One hears about a person who served on a jury saying, “That case wrung me out.”

Why did the person say this? Was it the hours of deliberation, coffee and sandwiches, the give-and-take of opinions, criticisms, and outbursts of frustration? Yes, all of this is one possible reason. Or was it the hours of concentration in court, note-taking, listening, getting a feel for a position, and then minutes later being whooshed in the opposite direction by another juror trying to discredit that position?

Yes, this is tiring, it is exhausting, even, but is it a wringing-out? It is not. The wrung-out juror has given up something more than her sense of vitality and freshness.

Everyone knows people like to hide their feelings. It is said to be especially true of men, but true of all people nonetheless. Life is a struggle, after all, but we are constrained to accentuate the positive, or being social would really just double the pain. Jurors naturally come to a courtroom with a bag full of feelings, feelings we often keep private within our families. Jurors do not expect to bother with their private feelings in the course of a trial. Jurors, however, often tap into their own feelings to understand what someone in a personal injury trial has experienced.

An attorney trying to argue for fair compensation for the loss of a mother is in a tough position because everyone knows it is off-putting – or maybe callous, base, and crude – to put a money figure on a human life. It feels like a crude thing to do. So a money compensation figure must not claim to put a value on a life. But the law says there must be a money compensation for the loss inflicted by a defendant who has caused a family to suffer the death of a mother.

The motherless child. The bereaved husband. These cases of a person stricken by a terrifying loss relate deeply to feelings in everyone, the feelings usually hidden from others. To understand this, as an attorney, as a juror, or as a human, we must stand in the other person’s shoes.

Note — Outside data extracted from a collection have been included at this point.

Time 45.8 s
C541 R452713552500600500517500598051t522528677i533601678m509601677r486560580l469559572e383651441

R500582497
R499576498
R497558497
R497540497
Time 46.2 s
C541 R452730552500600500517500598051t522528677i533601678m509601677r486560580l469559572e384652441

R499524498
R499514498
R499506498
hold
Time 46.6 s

Why do this? Because it is the only way for us to understand the enormity of the harm that someone has undergone. Some of the most enormous harms, even death, can be caused not by a person’s intent, but by their indifference. When someone gets behind the wheel of their car drunk, chose to drink and drive, they are indifferent because they cared more for saving taxi fare than for the well-being of others around them. The possibility that they could cause the death of a mother did not bother that person. Today, there can be a share of the blame of drunk driving in Oregon if the driver was at, for example, a bar. Not only is the driver liable for their indifference, but the law prevents businesses from serving visibly intoxicated patrons.

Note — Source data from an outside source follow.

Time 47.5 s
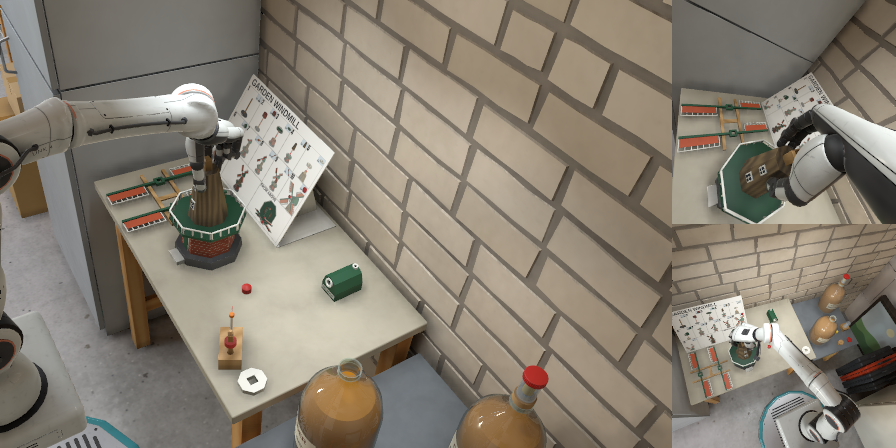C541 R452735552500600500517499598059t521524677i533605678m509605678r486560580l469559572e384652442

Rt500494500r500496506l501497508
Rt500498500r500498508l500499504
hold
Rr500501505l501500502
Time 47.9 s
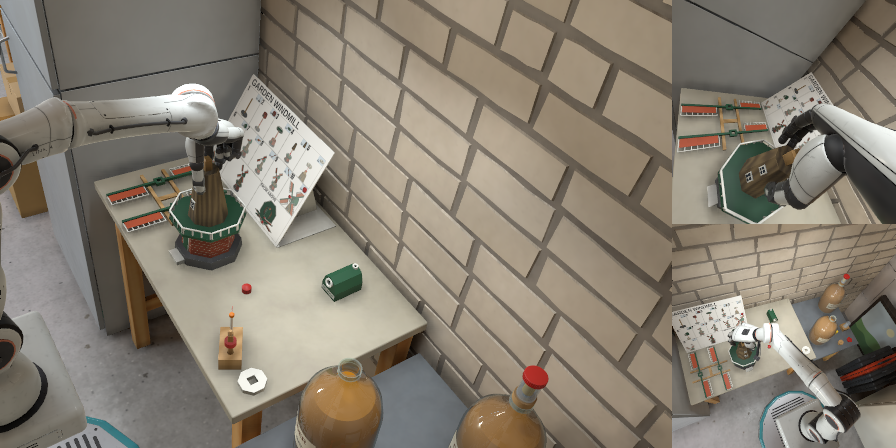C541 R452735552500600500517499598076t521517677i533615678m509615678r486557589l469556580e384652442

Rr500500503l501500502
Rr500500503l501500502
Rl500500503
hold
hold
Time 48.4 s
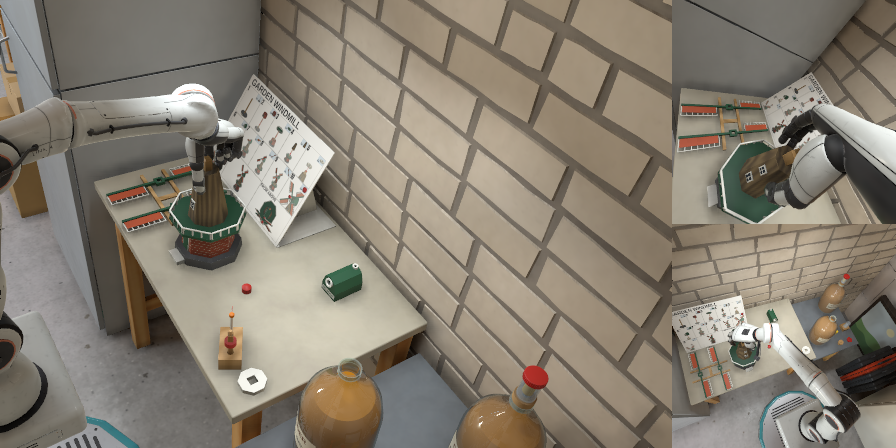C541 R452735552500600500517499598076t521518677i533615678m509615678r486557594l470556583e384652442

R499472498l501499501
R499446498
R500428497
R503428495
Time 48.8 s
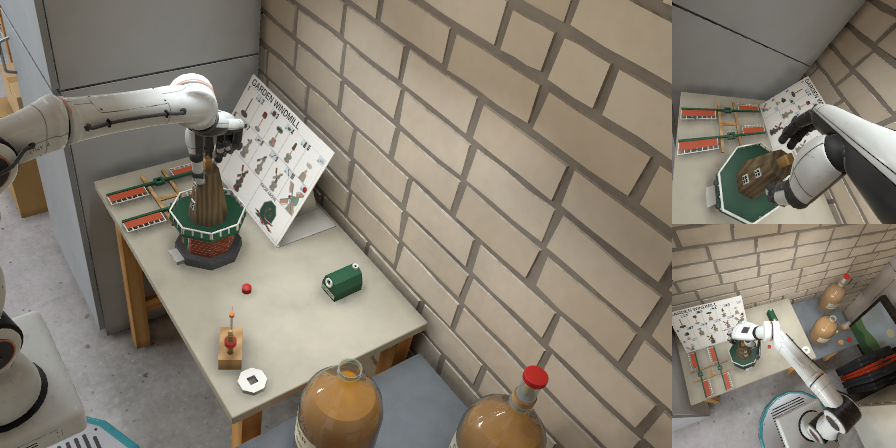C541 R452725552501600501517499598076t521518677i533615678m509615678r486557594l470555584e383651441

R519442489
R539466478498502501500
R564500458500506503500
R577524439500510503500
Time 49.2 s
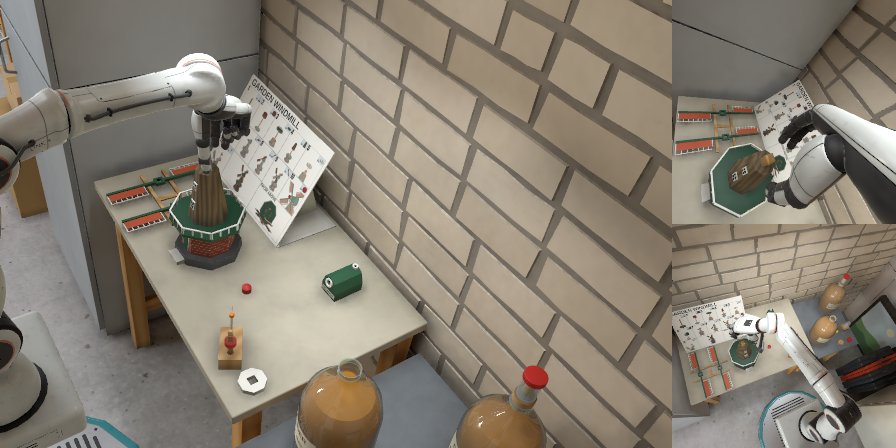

This indifference truly is a terrifying thing. Why? Because a victim of harm due to indifference is forced to sense and come to grips with the indifference of the world, even the indifference of a god. The human, alone on the earth, the earth for which his affairs do not matter.

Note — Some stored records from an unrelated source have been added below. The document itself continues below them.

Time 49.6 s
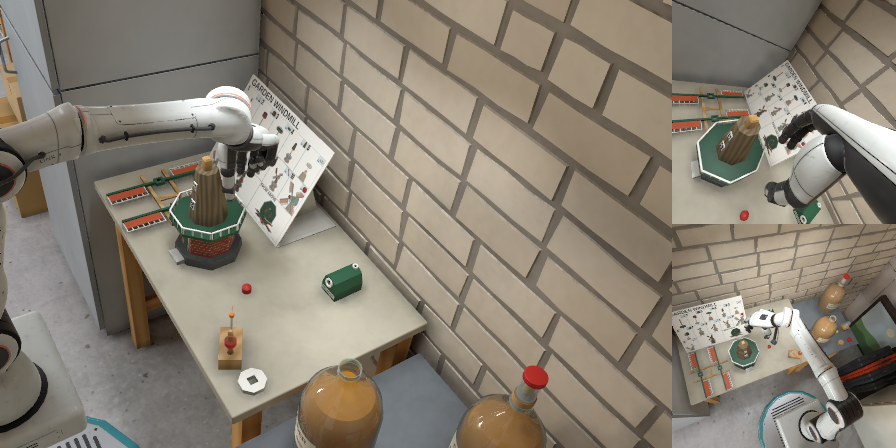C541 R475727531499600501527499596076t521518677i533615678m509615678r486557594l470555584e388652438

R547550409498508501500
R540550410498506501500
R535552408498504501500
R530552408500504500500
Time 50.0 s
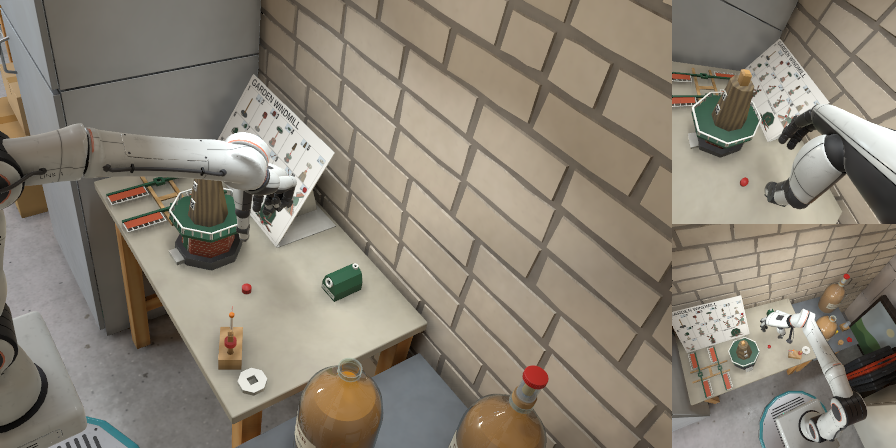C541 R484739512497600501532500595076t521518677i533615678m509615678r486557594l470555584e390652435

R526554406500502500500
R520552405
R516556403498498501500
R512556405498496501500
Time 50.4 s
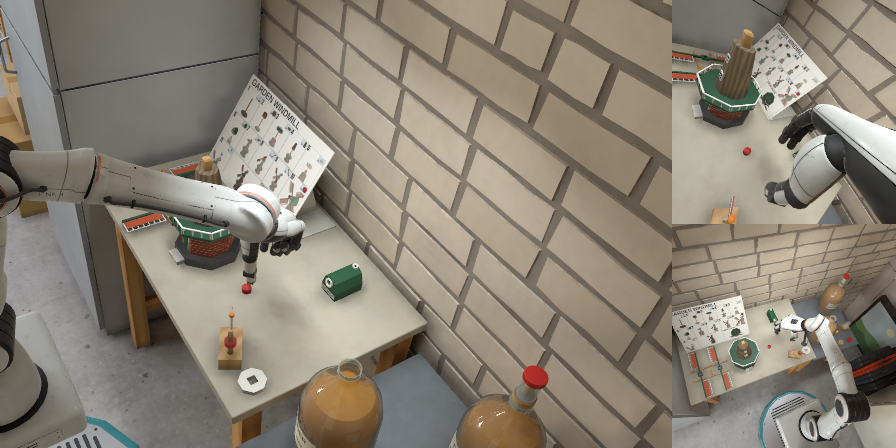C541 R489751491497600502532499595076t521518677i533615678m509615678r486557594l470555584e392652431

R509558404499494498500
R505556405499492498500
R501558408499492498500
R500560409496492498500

Putting oneself in such shoes calls up all the feelings that one usually chooses to keep private and only reveal with family. It exercises those feelings, and such an experience is taxing. It destroys one’s emotional equilibrium. This is what is meant by “being upset.” It is as if, once stirred up, the emotional fluids that were level and contained have sloshed over and drained out. Poise is destroyed. That is why a juror who has done good work often will say, “I don’t want to talk about it now.”

Becoming invested in an emotional trial, standing in the shoes of someone that has experienced life-changing loss, causes a juror to be wrung-out. Taking on this burden is part of the huge responsibility that jurors bear.